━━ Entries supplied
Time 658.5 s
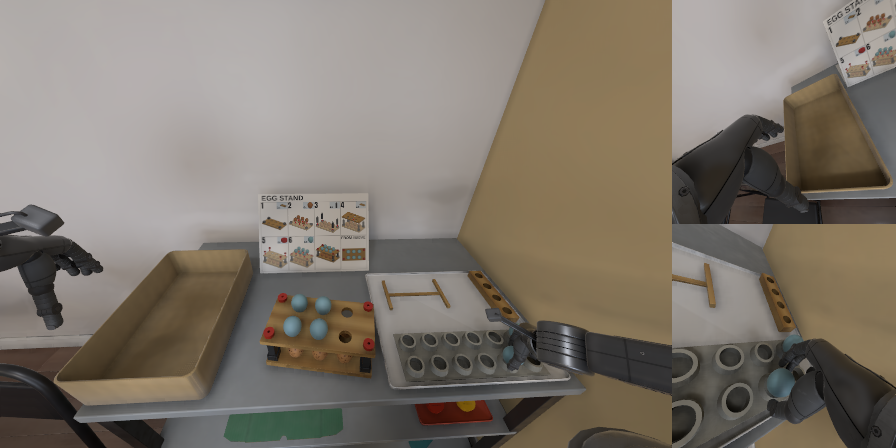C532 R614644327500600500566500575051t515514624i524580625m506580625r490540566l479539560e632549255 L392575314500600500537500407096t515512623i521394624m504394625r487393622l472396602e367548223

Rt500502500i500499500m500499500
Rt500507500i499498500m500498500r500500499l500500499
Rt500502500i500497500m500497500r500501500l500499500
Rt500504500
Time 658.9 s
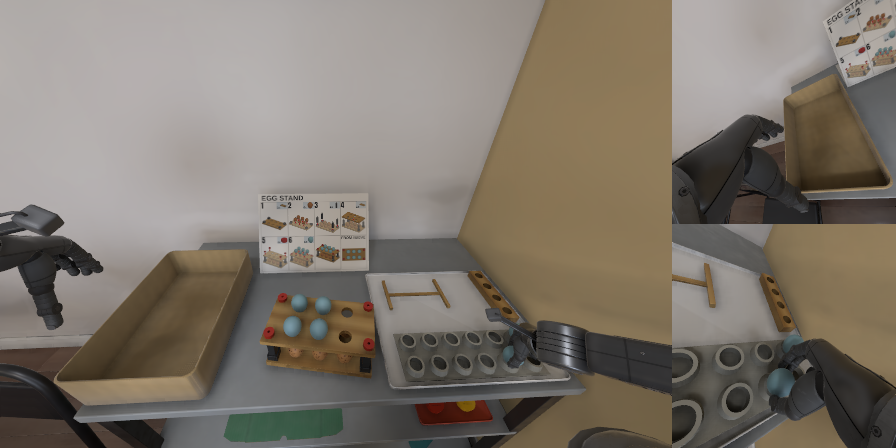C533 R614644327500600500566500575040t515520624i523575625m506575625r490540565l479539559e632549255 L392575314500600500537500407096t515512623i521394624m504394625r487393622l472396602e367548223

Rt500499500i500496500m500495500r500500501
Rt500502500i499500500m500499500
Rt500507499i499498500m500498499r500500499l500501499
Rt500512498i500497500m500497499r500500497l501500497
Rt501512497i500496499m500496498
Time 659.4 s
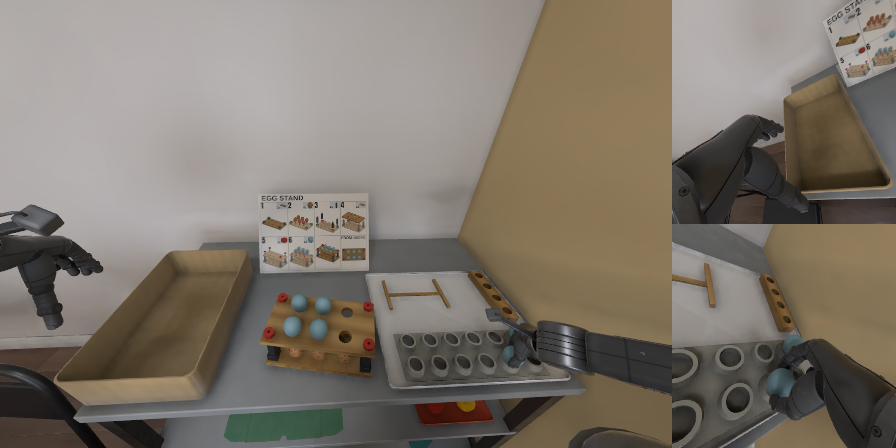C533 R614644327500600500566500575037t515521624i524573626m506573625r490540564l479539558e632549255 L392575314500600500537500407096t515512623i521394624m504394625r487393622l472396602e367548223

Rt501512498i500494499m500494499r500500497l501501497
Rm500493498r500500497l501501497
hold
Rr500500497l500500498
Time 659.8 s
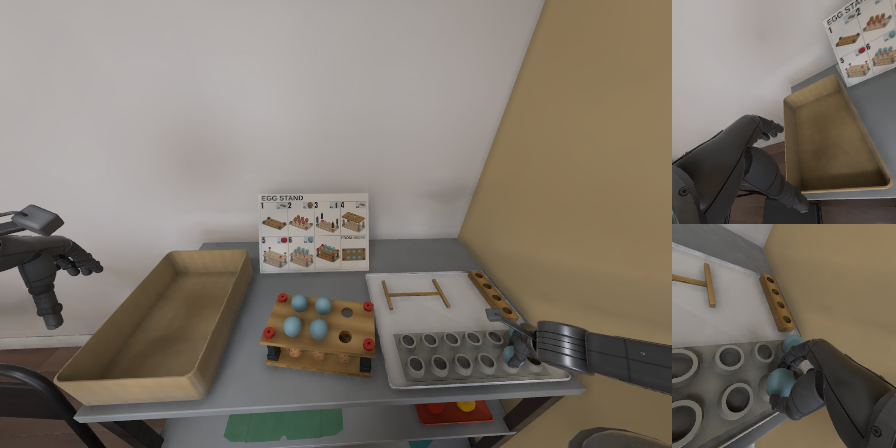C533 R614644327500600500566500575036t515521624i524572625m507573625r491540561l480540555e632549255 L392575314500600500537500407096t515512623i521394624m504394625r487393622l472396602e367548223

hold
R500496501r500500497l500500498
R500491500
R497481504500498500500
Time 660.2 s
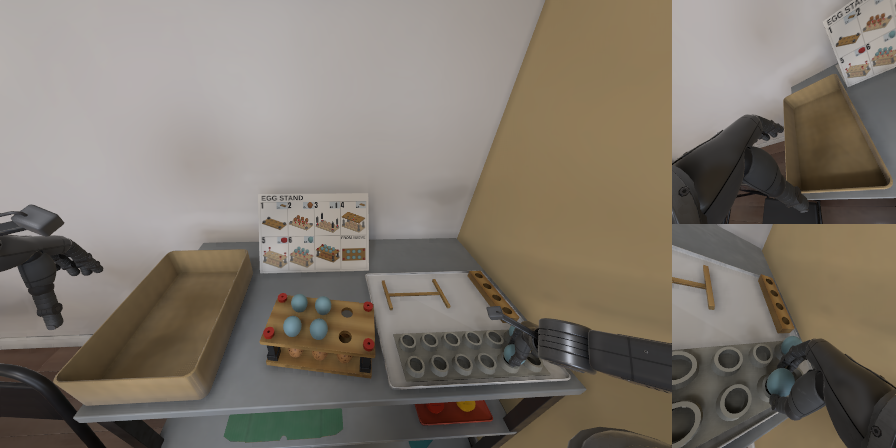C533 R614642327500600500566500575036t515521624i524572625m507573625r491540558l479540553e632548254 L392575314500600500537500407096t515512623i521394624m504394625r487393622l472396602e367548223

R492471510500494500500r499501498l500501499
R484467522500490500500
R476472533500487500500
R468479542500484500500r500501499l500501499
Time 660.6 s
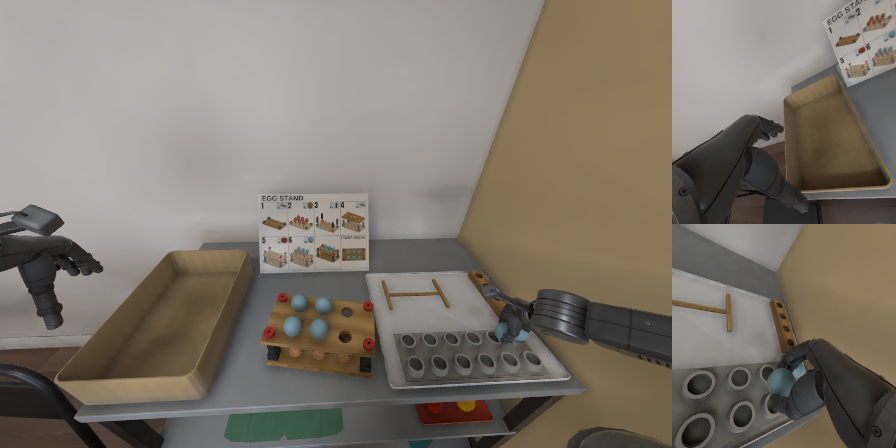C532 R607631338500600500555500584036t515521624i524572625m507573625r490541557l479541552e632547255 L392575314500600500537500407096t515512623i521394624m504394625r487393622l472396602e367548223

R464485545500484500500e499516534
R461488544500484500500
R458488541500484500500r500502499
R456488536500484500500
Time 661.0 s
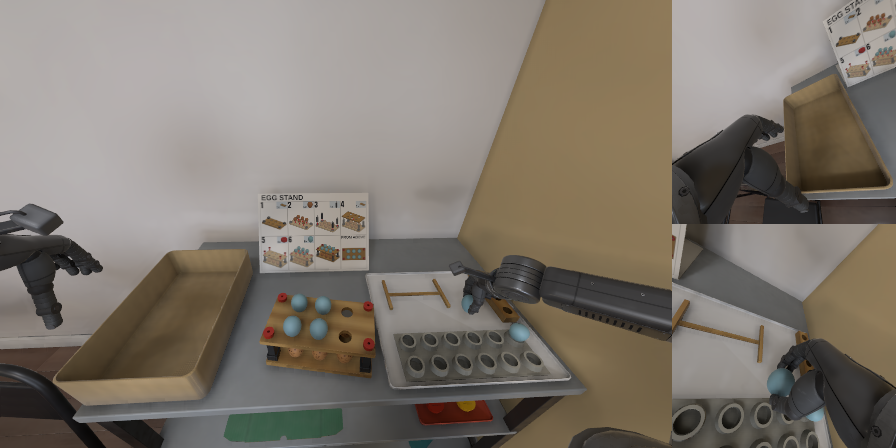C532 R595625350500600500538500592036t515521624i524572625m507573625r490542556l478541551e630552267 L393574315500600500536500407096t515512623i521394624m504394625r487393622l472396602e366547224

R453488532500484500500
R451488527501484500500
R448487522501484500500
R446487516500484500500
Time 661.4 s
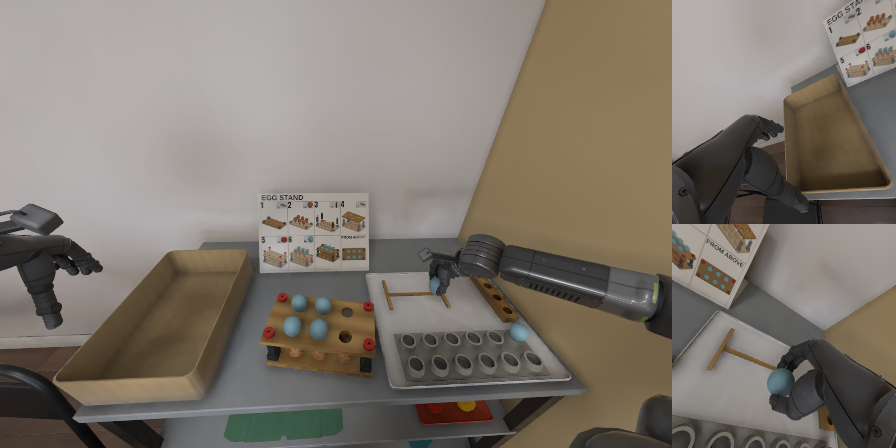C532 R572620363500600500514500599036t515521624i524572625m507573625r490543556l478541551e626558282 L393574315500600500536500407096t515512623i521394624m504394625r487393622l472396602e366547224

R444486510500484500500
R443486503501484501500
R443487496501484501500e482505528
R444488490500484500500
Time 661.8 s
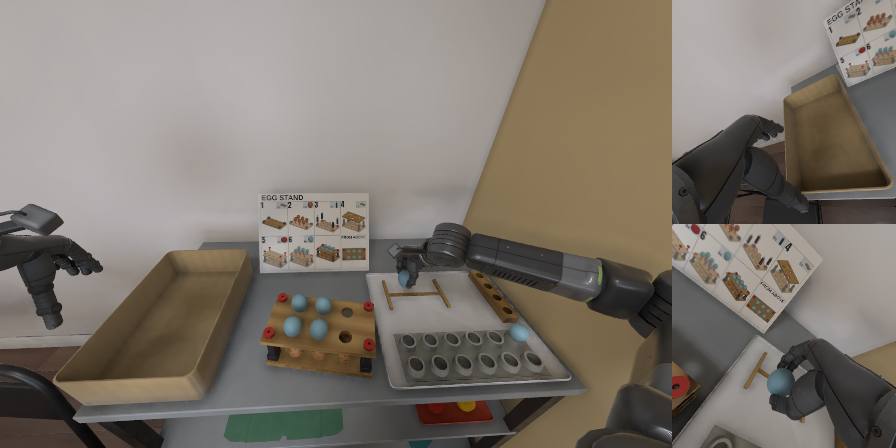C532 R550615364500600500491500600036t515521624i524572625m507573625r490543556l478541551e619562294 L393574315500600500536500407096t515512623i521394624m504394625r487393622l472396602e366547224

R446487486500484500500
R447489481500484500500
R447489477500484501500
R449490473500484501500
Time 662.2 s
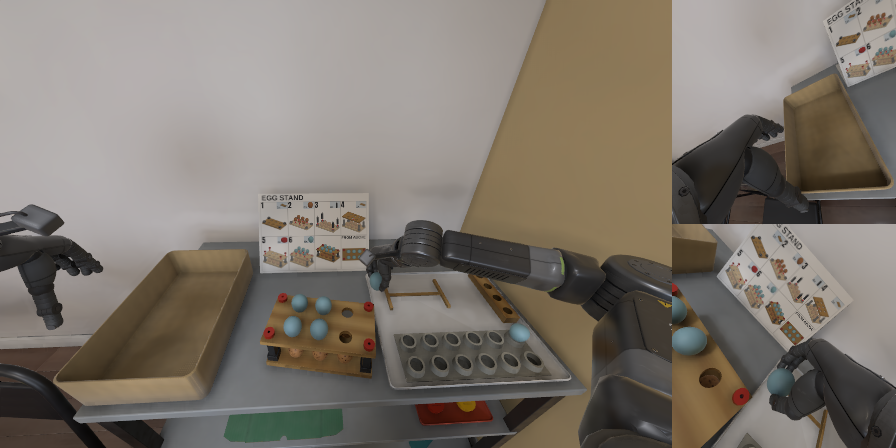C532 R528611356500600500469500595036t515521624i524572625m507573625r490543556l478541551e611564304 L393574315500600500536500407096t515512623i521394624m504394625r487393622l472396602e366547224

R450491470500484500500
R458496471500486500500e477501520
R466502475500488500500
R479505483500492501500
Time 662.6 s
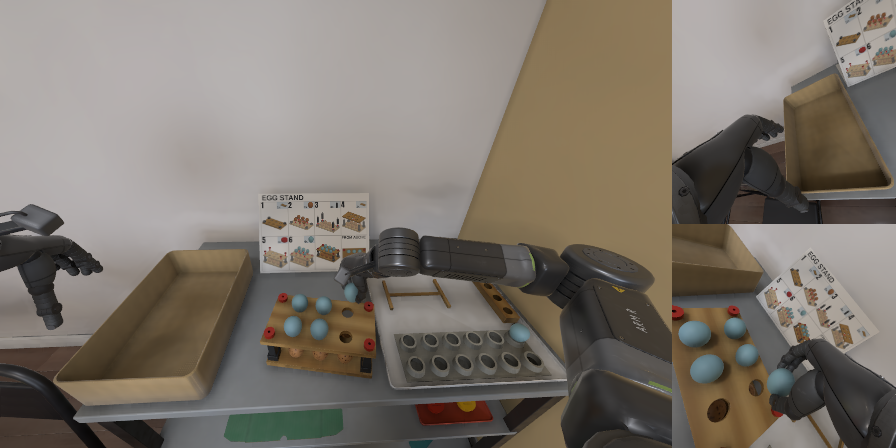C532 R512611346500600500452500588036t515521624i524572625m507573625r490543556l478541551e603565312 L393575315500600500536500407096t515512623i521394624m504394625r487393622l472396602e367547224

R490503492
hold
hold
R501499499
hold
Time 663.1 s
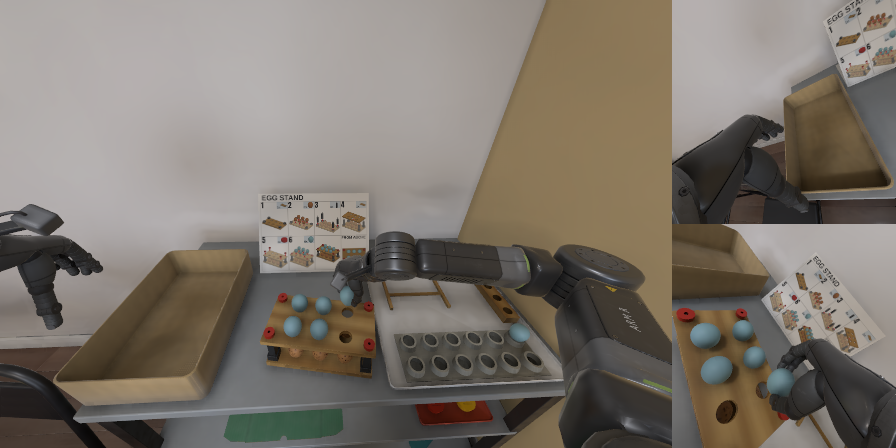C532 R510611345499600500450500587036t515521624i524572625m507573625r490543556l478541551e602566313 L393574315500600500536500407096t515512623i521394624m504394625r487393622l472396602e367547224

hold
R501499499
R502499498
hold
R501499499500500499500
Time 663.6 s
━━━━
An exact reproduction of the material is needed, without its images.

Time 658.5 s
C532 R614644327500600500566500575051t515514624i524580625m506580625r490540566l479539560e632549255 L392575314500600500537500407096t515512623i521394624m504394625r487393622l472396602e367548223

Rt500502500i500499500m500499500
Rt500507500i499498500m500498500r500500499l500500499
Rt500502500i500497500m500497500r500501500l500499500
Rt500504500
Time 658.9 s
C533 R614644327500600500566500575040t515520624i523575625m506575625r490540565l479539559e632549255 L392575314500600500537500407096t515512623i521394624m504394625r487393622l472396602e367548223

Rt500499500i500496500m500495500r500500501
Rt500502500i499500500m500499500
Rt500507499i499498500m500498499r500500499l500501499
Rt500512498i500497500m500497499r500500497l501500497
Rt501512497i500496499m500496498
Time 659.4 s
C533 R614644327500600500566500575037t515521624i524573626m506573625r490540564l479539558e632549255 L392575314500600500537500407096t515512623i521394624m504394625r487393622l472396602e367548223

Rt501512498i500494499m500494499r500500497l501501497
Rm500493498r500500497l501501497
hold
Rr500500497l500500498
Time 659.8 s
C533 R614644327500600500566500575036t515521624i524572625m507573625r491540561l480540555e632549255 L392575314500600500537500407096t515512623i521394624m504394625r487393622l472396602e367548223

hold
R500496501r500500497l500500498
R500491500
R497481504500498500500
Time 660.2 s
C533 R614642327500600500566500575036t515521624i524572625m507573625r491540558l479540553e632548254 L392575314500600500537500407096t515512623i521394624m504394625r487393622l472396602e367548223

R492471510500494500500r499501498l500501499
R484467522500490500500
R476472533500487500500
R468479542500484500500r500501499l500501499
Time 660.6 s
C532 R607631338500600500555500584036t515521624i524572625m507573625r490541557l479541552e632547255 L392575314500600500537500407096t515512623i521394624m504394625r487393622l472396602e367548223

R464485545500484500500e499516534
R461488544500484500500
R458488541500484500500r500502499
R456488536500484500500
Time 661.0 s
C532 R595625350500600500538500592036t515521624i524572625m507573625r490542556l478541551e630552267 L393574315500600500536500407096t515512623i521394624m504394625r487393622l472396602e366547224

R453488532500484500500
R451488527501484500500
R448487522501484500500
R446487516500484500500
Time 661.4 s
C532 R572620363500600500514500599036t515521624i524572625m507573625r490543556l478541551e626558282 L393574315500600500536500407096t515512623i521394624m504394625r487393622l472396602e366547224

R444486510500484500500
R443486503501484501500
R443487496501484501500e482505528
R444488490500484500500
Time 661.8 s
C532 R550615364500600500491500600036t515521624i524572625m507573625r490543556l478541551e619562294 L393574315500600500536500407096t515512623i521394624m504394625r487393622l472396602e366547224

R446487486500484500500
R447489481500484500500
R447489477500484501500
R449490473500484501500
Time 662.2 s
C532 R528611356500600500469500595036t515521624i524572625m507573625r490543556l478541551e611564304 L393574315500600500536500407096t515512623i521394624m504394625r487393622l472396602e366547224

R450491470500484500500
R458496471500486500500e477501520
R466502475500488500500
R479505483500492501500
Time 662.6 s
C532 R512611346500600500452500588036t515521624i524572625m507573625r490543556l478541551e603565312 L393575315500600500536500407096t515512623i521394624m504394625r487393622l472396602e367547224

R490503492
hold
hold
R501499499
hold
Time 663.1 s
C532 R510611345499600500450500587036t515521624i524572625m507573625r490543556l478541551e602566313 L393574315500600500536500407096t515512623i521394624m504394625r487393622l472396602e367547224

hold
R501499499
R502499498
hold
R501499499500500499500
Time 663.6 s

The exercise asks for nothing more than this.